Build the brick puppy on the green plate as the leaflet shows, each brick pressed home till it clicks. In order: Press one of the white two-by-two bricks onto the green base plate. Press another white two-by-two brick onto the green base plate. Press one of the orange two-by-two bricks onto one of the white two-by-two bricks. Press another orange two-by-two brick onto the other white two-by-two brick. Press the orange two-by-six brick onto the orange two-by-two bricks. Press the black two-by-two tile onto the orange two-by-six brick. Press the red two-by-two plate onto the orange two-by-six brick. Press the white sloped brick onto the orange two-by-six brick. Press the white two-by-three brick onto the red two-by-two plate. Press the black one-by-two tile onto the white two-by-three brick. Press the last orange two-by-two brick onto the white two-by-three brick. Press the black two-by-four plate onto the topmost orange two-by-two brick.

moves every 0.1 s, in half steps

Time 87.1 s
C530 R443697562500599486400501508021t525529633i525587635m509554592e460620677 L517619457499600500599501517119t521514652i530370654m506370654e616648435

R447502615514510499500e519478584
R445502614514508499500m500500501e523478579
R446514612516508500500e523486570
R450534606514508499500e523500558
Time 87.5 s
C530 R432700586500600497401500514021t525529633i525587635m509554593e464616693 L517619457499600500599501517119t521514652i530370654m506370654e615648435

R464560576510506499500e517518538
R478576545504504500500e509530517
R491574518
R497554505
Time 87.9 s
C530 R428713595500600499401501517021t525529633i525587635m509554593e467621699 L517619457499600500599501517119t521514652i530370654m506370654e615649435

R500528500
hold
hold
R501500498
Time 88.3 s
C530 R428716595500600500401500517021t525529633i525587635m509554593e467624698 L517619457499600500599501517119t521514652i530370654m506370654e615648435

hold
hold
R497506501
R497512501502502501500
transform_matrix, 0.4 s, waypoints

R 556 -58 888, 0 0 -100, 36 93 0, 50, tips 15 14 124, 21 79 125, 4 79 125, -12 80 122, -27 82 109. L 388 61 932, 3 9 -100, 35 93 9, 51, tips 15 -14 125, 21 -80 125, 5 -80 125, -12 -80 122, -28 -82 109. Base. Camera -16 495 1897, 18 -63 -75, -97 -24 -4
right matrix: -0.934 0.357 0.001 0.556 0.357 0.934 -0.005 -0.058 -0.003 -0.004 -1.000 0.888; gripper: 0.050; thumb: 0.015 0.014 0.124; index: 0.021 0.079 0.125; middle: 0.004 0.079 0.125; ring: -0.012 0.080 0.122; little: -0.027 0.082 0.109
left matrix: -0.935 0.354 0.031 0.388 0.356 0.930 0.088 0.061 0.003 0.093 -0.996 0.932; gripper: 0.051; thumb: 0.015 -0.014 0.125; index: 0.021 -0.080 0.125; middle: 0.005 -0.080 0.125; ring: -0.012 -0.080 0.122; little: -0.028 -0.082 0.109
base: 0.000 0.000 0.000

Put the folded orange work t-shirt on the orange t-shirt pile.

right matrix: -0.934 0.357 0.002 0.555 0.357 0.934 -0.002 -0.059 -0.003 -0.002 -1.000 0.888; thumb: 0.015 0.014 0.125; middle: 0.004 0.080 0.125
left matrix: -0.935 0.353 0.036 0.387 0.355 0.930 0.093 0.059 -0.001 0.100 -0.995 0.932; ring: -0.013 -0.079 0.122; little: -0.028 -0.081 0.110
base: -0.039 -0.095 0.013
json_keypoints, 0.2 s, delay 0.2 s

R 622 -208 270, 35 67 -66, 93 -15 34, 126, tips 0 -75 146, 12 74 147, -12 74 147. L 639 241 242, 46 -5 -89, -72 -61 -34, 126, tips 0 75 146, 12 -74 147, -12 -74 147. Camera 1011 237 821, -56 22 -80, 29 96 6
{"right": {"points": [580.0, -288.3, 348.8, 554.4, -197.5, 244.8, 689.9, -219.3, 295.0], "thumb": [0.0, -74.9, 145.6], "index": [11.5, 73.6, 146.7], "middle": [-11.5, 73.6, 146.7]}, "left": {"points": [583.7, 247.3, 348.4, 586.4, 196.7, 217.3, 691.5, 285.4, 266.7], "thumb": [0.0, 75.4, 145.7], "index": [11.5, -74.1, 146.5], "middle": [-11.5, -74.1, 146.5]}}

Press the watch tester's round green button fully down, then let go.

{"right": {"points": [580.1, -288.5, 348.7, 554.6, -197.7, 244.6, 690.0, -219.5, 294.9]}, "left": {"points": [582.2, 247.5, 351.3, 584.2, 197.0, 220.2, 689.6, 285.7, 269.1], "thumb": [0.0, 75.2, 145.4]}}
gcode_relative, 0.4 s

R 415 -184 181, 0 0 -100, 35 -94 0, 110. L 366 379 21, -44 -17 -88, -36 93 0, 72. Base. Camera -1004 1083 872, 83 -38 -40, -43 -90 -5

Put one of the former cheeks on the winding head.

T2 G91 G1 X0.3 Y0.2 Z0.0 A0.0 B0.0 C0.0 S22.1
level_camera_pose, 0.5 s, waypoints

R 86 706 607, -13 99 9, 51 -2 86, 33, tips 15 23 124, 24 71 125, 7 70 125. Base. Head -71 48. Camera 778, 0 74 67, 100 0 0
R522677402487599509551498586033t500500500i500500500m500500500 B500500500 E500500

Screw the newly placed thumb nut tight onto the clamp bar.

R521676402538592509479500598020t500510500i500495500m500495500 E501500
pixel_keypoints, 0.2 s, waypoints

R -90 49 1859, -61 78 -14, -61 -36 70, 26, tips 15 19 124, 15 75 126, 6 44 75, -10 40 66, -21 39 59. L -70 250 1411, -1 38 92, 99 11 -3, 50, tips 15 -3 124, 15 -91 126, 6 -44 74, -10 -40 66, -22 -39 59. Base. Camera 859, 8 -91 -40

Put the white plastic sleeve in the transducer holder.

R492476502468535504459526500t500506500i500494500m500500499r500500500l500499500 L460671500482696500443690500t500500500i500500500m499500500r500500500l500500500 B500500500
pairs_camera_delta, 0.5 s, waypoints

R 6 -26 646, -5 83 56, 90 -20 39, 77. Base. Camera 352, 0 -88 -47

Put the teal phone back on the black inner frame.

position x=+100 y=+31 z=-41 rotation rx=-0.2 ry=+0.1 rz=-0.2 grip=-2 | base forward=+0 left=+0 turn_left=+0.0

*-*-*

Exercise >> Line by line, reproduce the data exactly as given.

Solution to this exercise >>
Build the brick puppy on the green plate as the leaflet shows, each brick pressed home till it clicks. In order: Press one of the white two-by-two bricks onto the green base plate. Press another white two-by-two brick onto the green base plate. Press one of the orange two-by-two bricks onto one of the white two-by-two bricks. Press another orange two-by-two brick onto the other white two-by-two brick. Press the orange two-by-six brick onto the orange two-by-two bricks. Press the black two-by-two tile onto the orange two-by-six brick. Press the red two-by-two plate onto the orange two-by-six brick. Press the white sloped brick onto the orange two-by-six brick. Press the white two-by-three brick onto the red two-by-two plate. Press the black one-by-two tile onto the white two-by-three brick. Press the last orange two-by-two brick onto the white two-by-three brick. Press the black two-by-four plate onto the topmost orange two-by-two brick.

moves every 0.1 s, in half steps

Time 87.1 s
C530 R443697562500599486400501508021t525529633i525587635m509554592e460620677 L517619457499600500599501517119t521514652i530370654m506370654e616648435

R447502615514510499500e519478584
R445502614514508499500m500500501e523478579
R446514612516508500500e523486570
R450534606514508499500e523500558
Time 87.5 s
C530 R432700586500600497401500514021t525529633i525587635m509554593e464616693 L517619457499600500599501517119t521514652i530370654m506370654e615648435

R464560576510506499500e517518538
R478576545504504500500e509530517
R491574518
R497554505
Time 87.9 s
C530 R428713595500600499401501517021t525529633i525587635m509554593e467621699 L517619457499600500599501517119t521514652i530370654m506370654e615649435

R500528500
hold
hold
R501500498
Time 88.3 s
C530 R428716595500600500401500517021t525529633i525587635m509554593e467624698 L517619457499600500599501517119t521514652i530370654m506370654e615648435

hold
hold
R497506501
R497512501502502501500
transform_matrix, 0.4 s, waypoints

R 556 -58 888, 0 0 -100, 36 93 0, 50, tips 15 14 124, 21 79 125, 4 79 125, -12 80 122, -27 82 109. L 388 61 932, 3 9 -100, 35 93 9, 51, tips 15 -14 125, 21 -80 125, 5 -80 125, -12 -80 122, -28 -82 109. Base. Camera -16 495 1897, 18 -63 -75, -97 -24 -4
right matrix: -0.934 0.357 0.001 0.556 0.357 0.934 -0.005 -0.058 -0.003 -0.004 -1.000 0.888; gripper: 0.050; thumb: 0.015 0.014 0.124; index: 0.021 0.079 0.125; middle: 0.004 0.079 0.125; ring: -0.012 0.080 0.122; little: -0.027 0.082 0.109
left matrix: -0.935 0.354 0.031 0.388 0.356 0.930 0.088 0.061 0.003 0.093 -0.996 0.932; gripper: 0.051; thumb: 0.015 -0.014 0.125; index: 0.021 -0.080 0.125; middle: 0.005 -0.080 0.125; ring: -0.012 -0.080 0.122; little: -0.028 -0.082 0.109
base: 0.000 0.000 0.000

Put the folded orange work t-shirt on the orange t-shirt pile.

right matrix: -0.934 0.357 0.002 0.555 0.357 0.934 -0.002 -0.059 -0.003 -0.002 -1.000 0.888; thumb: 0.015 0.014 0.125; middle: 0.004 0.080 0.125
left matrix: -0.935 0.353 0.036 0.387 0.355 0.930 0.093 0.059 -0.001 0.100 -0.995 0.932; ring: -0.013 -0.079 0.122; little: -0.028 -0.081 0.110
base: -0.039 -0.095 0.013
json_keypoints, 0.2 s, delay 0.2 s

R 622 -208 270, 35 67 -66, 93 -15 34, 126, tips 0 -75 146, 12 74 147, -12 74 147. L 639 241 242, 46 -5 -89, -72 -61 -34, 126, tips 0 75 146, 12 -74 147, -12 -74 147. Camera 1011 237 821, -56 22 -80, 29 96 6
{"right": {"points": [580.0, -288.3, 348.8, 554.4, -197.5, 244.8, 689.9, -219.3, 295.0], "thumb": [0.0, -74.9, 145.6], "index": [11.5, 73.6, 146.7], "middle": [-11.5, 73.6, 146.7]}, "left": {"points": [583.7, 247.3, 348.4, 586.4, 196.7, 217.3, 691.5, 285.4, 266.7], "thumb": [0.0, 75.4, 145.7], "index": [11.5, -74.1, 146.5], "middle": [-11.5, -74.1, 146.5]}}

Press the watch tester's round green button fully down, then let go.

{"right": {"points": [580.1, -288.5, 348.7, 554.6, -197.7, 244.6, 690.0, -219.5, 294.9]}, "left": {"points": [582.2, 247.5, 351.3, 584.2, 197.0, 220.2, 689.6, 285.7, 269.1], "thumb": [0.0, 75.2, 145.4]}}
gcode_relative, 0.4 s

R 415 -184 181, 0 0 -100, 35 -94 0, 110. L 366 379 21, -44 -17 -88, -36 93 0, 72. Base. Camera -1004 1083 872, 83 -38 -40, -43 -90 -5

Put one of the former cheeks on the winding head.

T2 G91 G1 X0.3 Y0.2 Z0.0 A0.0 B0.0 C0.0 S22.1
level_camera_pose, 0.5 s, waypoints

R 86 706 607, -13 99 9, 51 -2 86, 33, tips 15 23 124, 24 71 125, 7 70 125. Base. Head -71 48. Camera 778, 0 74 67, 100 0 0
R522677402487599509551498586033t500500500i500500500m500500500 B500500500 E500500

Screw the newly placed thumb nut tight onto the clamp bar.

R521676402538592509479500598020t500510500i500495500m500495500 E501500
pixel_keypoints, 0.2 s, waypoints

R -90 49 1859, -61 78 -14, -61 -36 70, 26, tips 15 19 124, 15 75 126, 6 44 75, -10 40 66, -21 39 59. L -70 250 1411, -1 38 92, 99 11 -3, 50, tips 15 -3 124, 15 -91 126, 6 -44 74, -10 -40 66, -22 -39 59. Base. Camera 859, 8 -91 -40

Put the white plastic sleeve in the transducer holder.

R492476502468535504459526500t500506500i500494500m500500499r500500500l500499500 L460671500482696500443690500t500500500i500500500m499500500r500500500l500500500 B500500500
pairs_camera_delta, 0.5 s, waypoints

R 6 -26 646, -5 83 56, 90 -20 39, 77. Base. Camera 352, 0 -88 -47

Put the teal phone back on the black inner frame.

position x=+100 y=+31 z=-41 rotation rx=-0.2 ry=+0.1 rz=-0.2 grip=-2 | base forward=+0 left=+0 turn_left=+0.0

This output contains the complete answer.